Changer le monde et pas de monde

Est-il possible d’avoir une pensée politique articulée sur une pensée théologique ? Penser Dieu aide-t-il à penser le monde ? N’y a-t-il pas tout simplement une exclusion de l’un et de l’autre ? Penser l’un ne pourrait-il que favoriser l’emprise du religieux sur la société ?
Changer le monde et pas de monde

Pour une utopie à façonner au jour le jour
©DR

Dans l’évangile selon Jean (chapitre 14), Jésus interpelle ses disciples en leur disant : « Vous êtes dans le monde, mais vous n’êtes pas du monde… » Cette formule répond à un certain nombre d’autres, dans cet évangile qui en rend une première lecture parfois ardue pour ceux qui n’ont pas l’habitude de la rugosité de ce texte.

 

 

Une lecture en tension


Pour les habitués, il arrive qu’ils n’entendent plus les aspérités et les incohérences apparentes de ce texte. De fait, plutôt que les incohérences, il faut reconnaître à l’évangéliste Jean un talent certain pour faire ressortir, par la poétique de son verbe, les tensions de la foi chrétienne. Car, de fait, le Royaume est tout à la fois déjà présent dès que Jésus prononce « Le Royaume est au milieu de vous… » et, dans le même temps, pas encore advenu ! Les chrétiens se trouvent donc dans cette tension féconde de devoir pleinement s’investir « dans le monde » sans jamais succomber à la tentation d’être « de ce monde » et voir dans ce dernier la finalité ou le lieu de la finalité de leurs engagements.

 

Le théologien protestant Gabriel Vahanian (1927-2012) était tout à fait friand de ces tensions et articulations que fait naître le texte biblique. Son écriture se nourrit d’ailleurs abondamment d’une forme poétique du langage que l’on pourrait qualifier de biblique. Son écriture a, dans une certaine mesure, à l’image du texte biblique, la capacité d’engendrer non seulement du sens, mais aussi une réalité.
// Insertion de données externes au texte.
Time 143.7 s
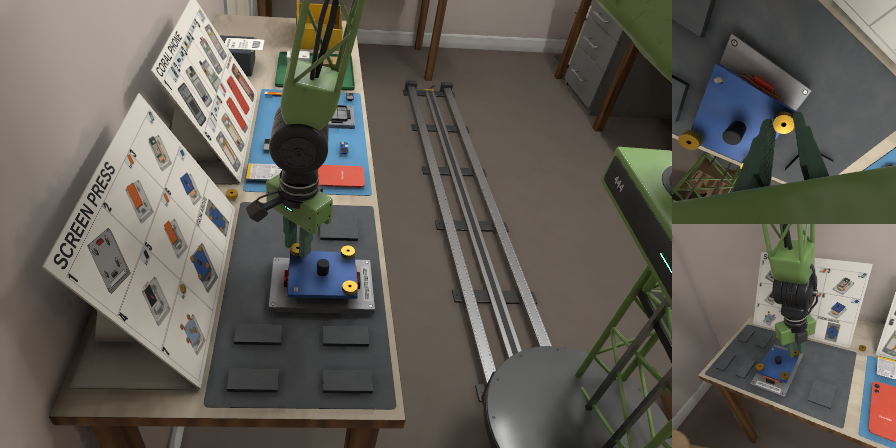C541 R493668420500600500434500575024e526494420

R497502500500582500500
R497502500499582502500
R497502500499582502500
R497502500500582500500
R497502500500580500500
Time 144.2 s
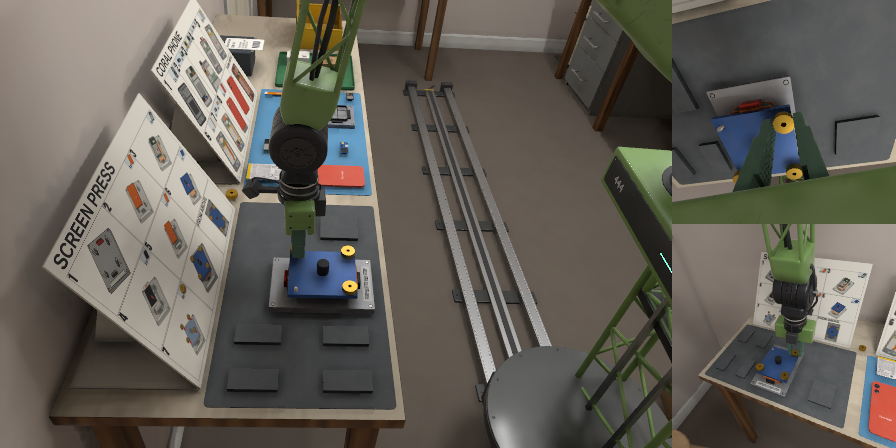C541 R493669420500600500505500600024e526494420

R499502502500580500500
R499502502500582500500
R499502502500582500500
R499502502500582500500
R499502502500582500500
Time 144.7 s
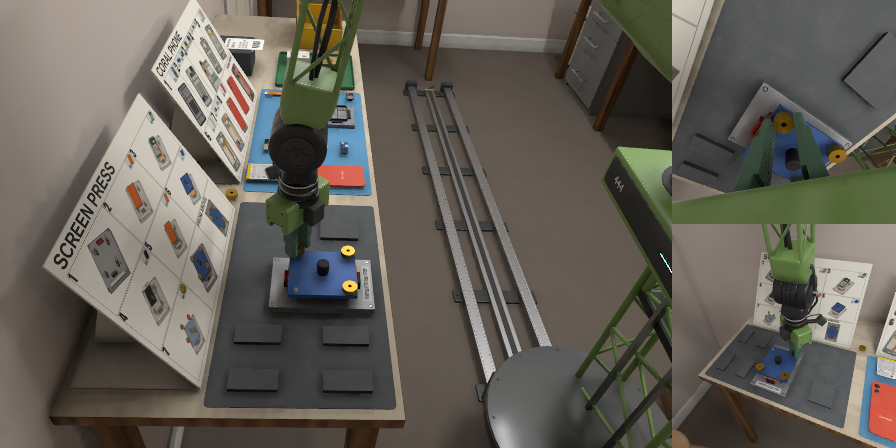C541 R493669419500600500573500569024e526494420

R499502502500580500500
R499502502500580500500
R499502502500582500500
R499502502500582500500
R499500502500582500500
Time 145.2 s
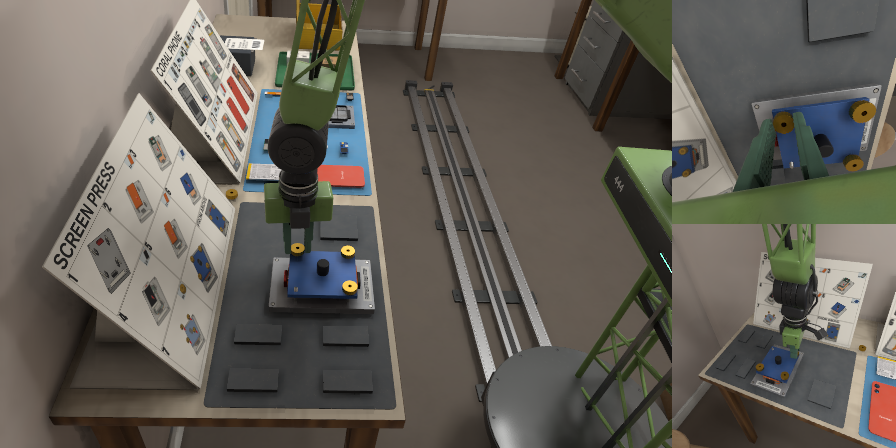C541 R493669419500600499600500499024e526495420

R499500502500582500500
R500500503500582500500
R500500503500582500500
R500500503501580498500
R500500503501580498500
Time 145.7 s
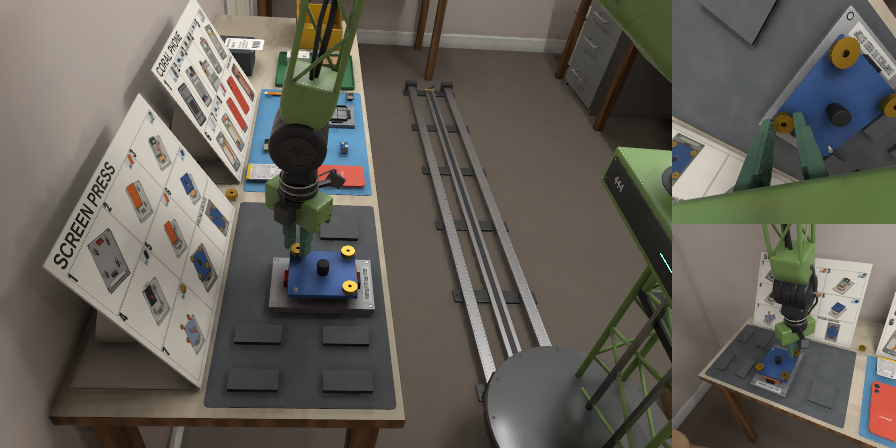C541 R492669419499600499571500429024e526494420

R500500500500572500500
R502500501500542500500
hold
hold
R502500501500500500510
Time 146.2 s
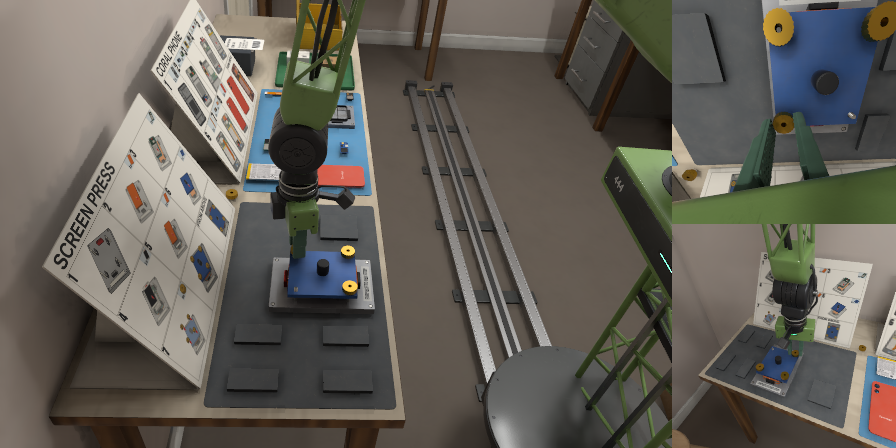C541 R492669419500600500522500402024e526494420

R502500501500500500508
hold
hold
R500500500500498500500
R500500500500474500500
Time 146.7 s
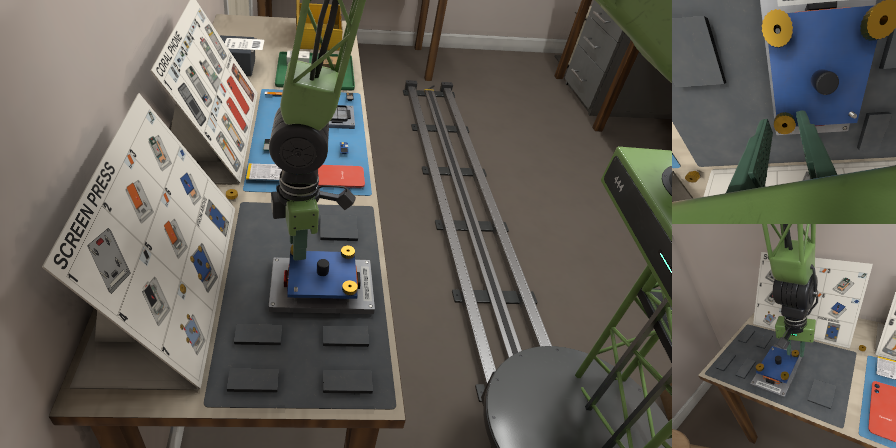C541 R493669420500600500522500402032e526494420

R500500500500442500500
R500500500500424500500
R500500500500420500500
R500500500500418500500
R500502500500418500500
Pour Vahanian, la foi relève d’une dialectique entre Dieu et le monde : Dieu est le Tout Autre insaisissable et pourtant, il est le Dieu qui vient se révéler au cœur du monde ! Cette tension est évidemment dynamique et, pour reprendre les termes de Gabriel Vahanian, elle met le chrétien et l’Église en marche vers une utopie. Le Royaume annoncé est utopique (littéralement « sans lieu » de réalisation) et pourtant, en tant qu’utopie, se doit d’être crédible.
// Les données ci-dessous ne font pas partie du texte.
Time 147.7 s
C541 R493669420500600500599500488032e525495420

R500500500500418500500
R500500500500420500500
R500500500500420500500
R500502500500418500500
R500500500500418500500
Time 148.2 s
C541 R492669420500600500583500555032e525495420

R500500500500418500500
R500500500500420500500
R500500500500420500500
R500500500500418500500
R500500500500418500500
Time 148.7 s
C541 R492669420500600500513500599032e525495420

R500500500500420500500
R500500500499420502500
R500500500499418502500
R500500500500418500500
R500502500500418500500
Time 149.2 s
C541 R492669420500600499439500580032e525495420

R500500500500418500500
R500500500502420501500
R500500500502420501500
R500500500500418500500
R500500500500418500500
Le chrétien et l’Église se doivent donc d’annoncer, et en cela de mettre en œuvre par la parole, une utopie invitant à changer le monde dans lequel ils vivent, sans pour cela se couper du monde, en changeant de monde en un Au-delà inatteignable. Penser le Dieu qui vient se révéler invite à concevoir un monde inspiré par l’image de l’homme que ce Dieu renvoie, tout en échappant à l’idolâtrie de croire cette image comme accessible ; elle reste celle d’un Tout-Autre.

 

 

Pour une technique au service de l’utopie

 

Penser Dieu dans son altérité radicale comme le Dieu qui vient rejoindre l’humanité est donc, tout à la fois, le chemin d’une critique sans concession du monde et, dans le même temps, celui de la construction d’un lendemain possible. Ce Dieu qui vient rejoindre l’homme par son Verbe incarné réhabilite de ce fait la technique, comme parole humaine au service de cette utopie. Loin de rejeter la technique en tant que telle ou en ce qu’elle devient idolâtrie de notre monde, Gabriel Vahanian préfère la penser au cœur de sa dialectique, tentant de marier l’héritage juif et l’héritage grec du monde biblique.